These are the two most certain ways to knowledge; and on the side of the mind no more must be admitted; all others must be rejected as suspect and liable to mislead. This, however, does not prevent our believing that divine revelation is more certain than any knowledge; for our faith in it, so far as it concerns obscure matters, is an act not of the mind but of the will; and any intellectual foundations that it may have can and must be sought chiefly by one or other of the two ways I have mentioned. Perhaps I shall later on show this to be so at greater length.
We need a method if we are to investigate the truth of things.
The whole method consists entirely in the ordering and arranging of the objects on which we must concentrate our mind's eye if we are to discover some truth. We shall be following this method exactly if we first reduce complicated and obscure propositions step by step to simpler ones, and then, starting with the intuition of the simplest ones of all, try to ascend through the same steps to a knowledge of all the rest.
In order to distinguish the simplest things from those that are complicated and to set them out in an orderly manner, we should attend to what is most simple in each series of things in which we have directly deduced some truths from others, and should observe how all the rest are more, or less, or equally removed from the simplest.
In order to make our knowledge complete, every single thing relating to our undertaking must be surveyed in a continuous and wholly uninterrupted sweep of thought, and be included in a sufficient and well-ordered enumeration.
The observance of these precepts is necessary in order that we may admit to the class of certitudes those truths which, I previously said, are not immediate deductions from the first self-evident principles. For sometimes the succession of inferences is so long that when we arrive at our results we do not readily remember the whole road that has led us so far; and therefore I say that we must aid the weakness of our memory by a continuous movement of thought.
For instance, suppose that by excessive mental acts I have learnt first the relation between the magnitudes A and B, then that between B and C then that between C and D, and finally that between D and E; I do not on this account see the relation between A and E; and I cannot form a precise conception of it from the relations I know already, unless I remember them all. So I will run through these several times over in a continuous movement of the imagination, in which intuition of each relation is simultaneous with transition to the next, until I have learnt to pass from the first to the last so quickly that I leave hardly any parts to the care of memory and seem to have a simultaneous intuition of the whole. In this way memory is aided, and a remedy found for the slowness of the understanding, whose scope is in a way enlarged.

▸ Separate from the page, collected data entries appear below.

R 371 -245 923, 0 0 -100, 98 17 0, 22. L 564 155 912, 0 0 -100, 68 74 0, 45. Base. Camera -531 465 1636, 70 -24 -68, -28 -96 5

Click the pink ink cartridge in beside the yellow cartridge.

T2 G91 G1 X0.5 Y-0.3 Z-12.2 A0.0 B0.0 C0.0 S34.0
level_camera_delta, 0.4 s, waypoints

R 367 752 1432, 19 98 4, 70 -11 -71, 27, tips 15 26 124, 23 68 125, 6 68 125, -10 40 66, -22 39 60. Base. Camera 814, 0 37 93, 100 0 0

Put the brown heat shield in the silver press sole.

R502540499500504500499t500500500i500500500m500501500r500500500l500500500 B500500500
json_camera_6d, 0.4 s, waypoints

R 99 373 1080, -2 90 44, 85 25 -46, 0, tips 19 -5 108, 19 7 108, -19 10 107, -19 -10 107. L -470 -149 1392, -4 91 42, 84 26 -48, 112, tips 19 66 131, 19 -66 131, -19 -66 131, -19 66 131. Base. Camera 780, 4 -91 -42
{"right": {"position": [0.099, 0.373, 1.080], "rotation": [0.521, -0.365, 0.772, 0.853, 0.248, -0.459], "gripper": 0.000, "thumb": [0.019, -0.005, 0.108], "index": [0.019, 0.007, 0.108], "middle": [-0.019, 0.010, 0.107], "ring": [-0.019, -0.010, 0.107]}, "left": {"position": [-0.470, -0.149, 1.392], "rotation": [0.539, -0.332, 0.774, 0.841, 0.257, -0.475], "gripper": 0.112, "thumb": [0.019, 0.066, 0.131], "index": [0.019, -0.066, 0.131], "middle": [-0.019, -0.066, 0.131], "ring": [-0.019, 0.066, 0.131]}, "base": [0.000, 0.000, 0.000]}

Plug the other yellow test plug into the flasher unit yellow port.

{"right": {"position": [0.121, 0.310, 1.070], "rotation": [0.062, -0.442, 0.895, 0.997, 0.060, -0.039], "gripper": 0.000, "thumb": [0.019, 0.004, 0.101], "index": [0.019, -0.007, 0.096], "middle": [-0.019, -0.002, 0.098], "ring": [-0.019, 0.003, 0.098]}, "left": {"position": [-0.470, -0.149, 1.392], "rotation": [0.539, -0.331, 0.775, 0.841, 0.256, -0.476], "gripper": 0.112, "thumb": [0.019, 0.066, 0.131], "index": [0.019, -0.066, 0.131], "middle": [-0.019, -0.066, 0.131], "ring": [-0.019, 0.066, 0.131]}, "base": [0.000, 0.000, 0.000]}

I add that the movement must be uninterrupted because it often happens that people who try to make some deduction in too great haste and from remote principles do not run over the whole chain of intermediate conclusions with sufficient care to avoid making many unconsidered jumps. But assuredly the least oversight immediately breaks the chain and destroys all the certainty of the conclusion. Further, I say that enumeration is required in order to complete our knowledge. For other precepts are helpful in resolving very many questions, but it is only enumeration that enables us to form a true and certain judgment about anything whatever that we apply our mind to, and, by preventing anything from simply escaping our notice, seems to give us some knowledge of everything.
This enumeration, or induction, ranging over everything relevant to some question we have set before us, consists in an inquiry so careful and accurate that it is a certain and evident conclusion that no mistaken omission has been made. When, therefore, we perform this, if the thing we are looking for still eludes us, we are at any rate so much the wiser, that we can see with certainty the impossibility of our finding it by any way known to us; and if we have managed to run over all the ways of attaining it that are humanly practicable (as will often be the case) then we may boldly affirm that knowledge of it has been put quite out of reach of the human mind.

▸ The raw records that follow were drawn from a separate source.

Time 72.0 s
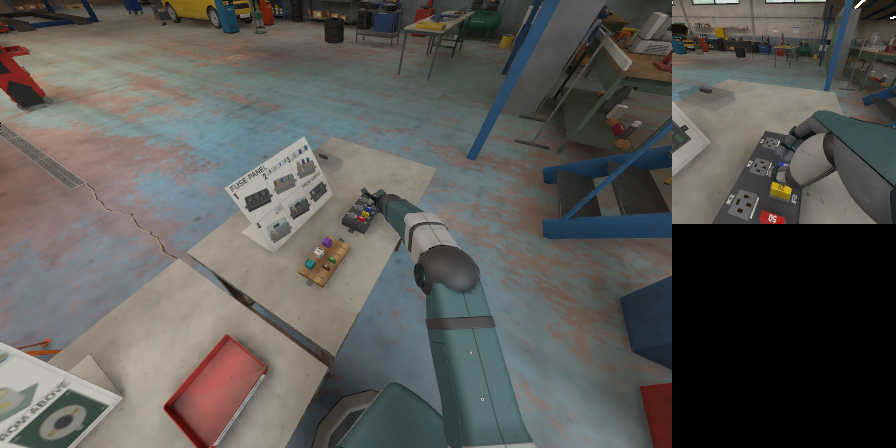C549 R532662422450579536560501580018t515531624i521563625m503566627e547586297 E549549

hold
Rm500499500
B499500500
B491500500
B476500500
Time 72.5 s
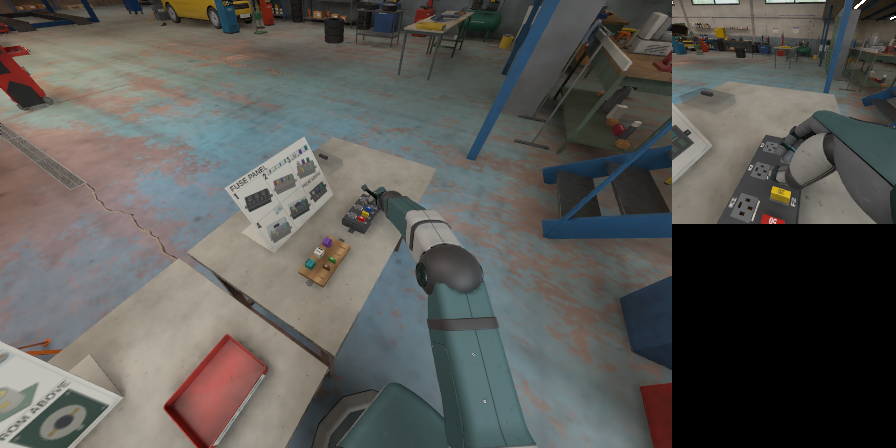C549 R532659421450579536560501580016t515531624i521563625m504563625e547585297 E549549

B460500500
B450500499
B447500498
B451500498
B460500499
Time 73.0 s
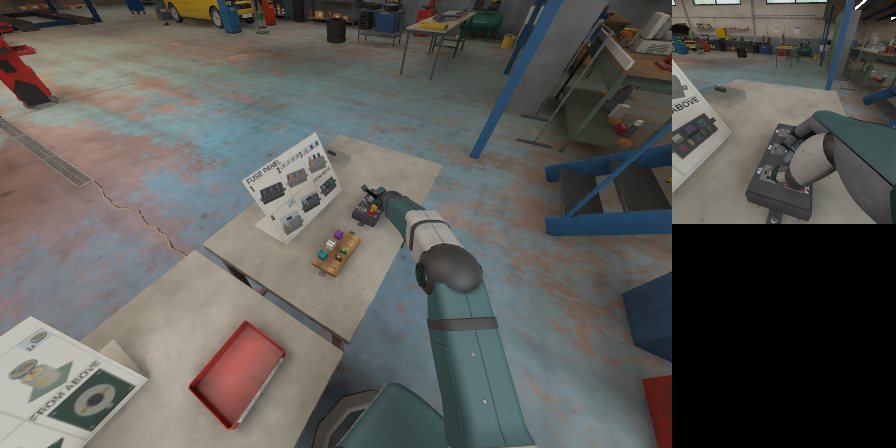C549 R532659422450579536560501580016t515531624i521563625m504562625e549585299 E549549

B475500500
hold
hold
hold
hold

It must further be observed that by adequate enumeration or induction I mean exclusively the sort that makes the truth of conclusions more certain than any other type of proof, apart from simple intuition, makes it. Whenever a piece of knowledge cannot be reduced to simple intuition (if we throw off the fetters of syllogism), this method is the only one left to us that we must entirely rely on. For whenever we have deduced one thing from others, if the inference was an evident one, the case is already reduced to genuine intuition. If on the other hand, we make a single inference from many separate data, our understanding is often not capacious enough to grasp them all in one act of intuition, and in that case we must content ourselves with the certitude of this further operation. In the same way, we cannot visually distinguish all the links of a longish chain in one glance (intuitu); but nevertheless, if we have seen the connexion of each with the next, this will justify us in saying that we have actually seen how the first is connected to the last.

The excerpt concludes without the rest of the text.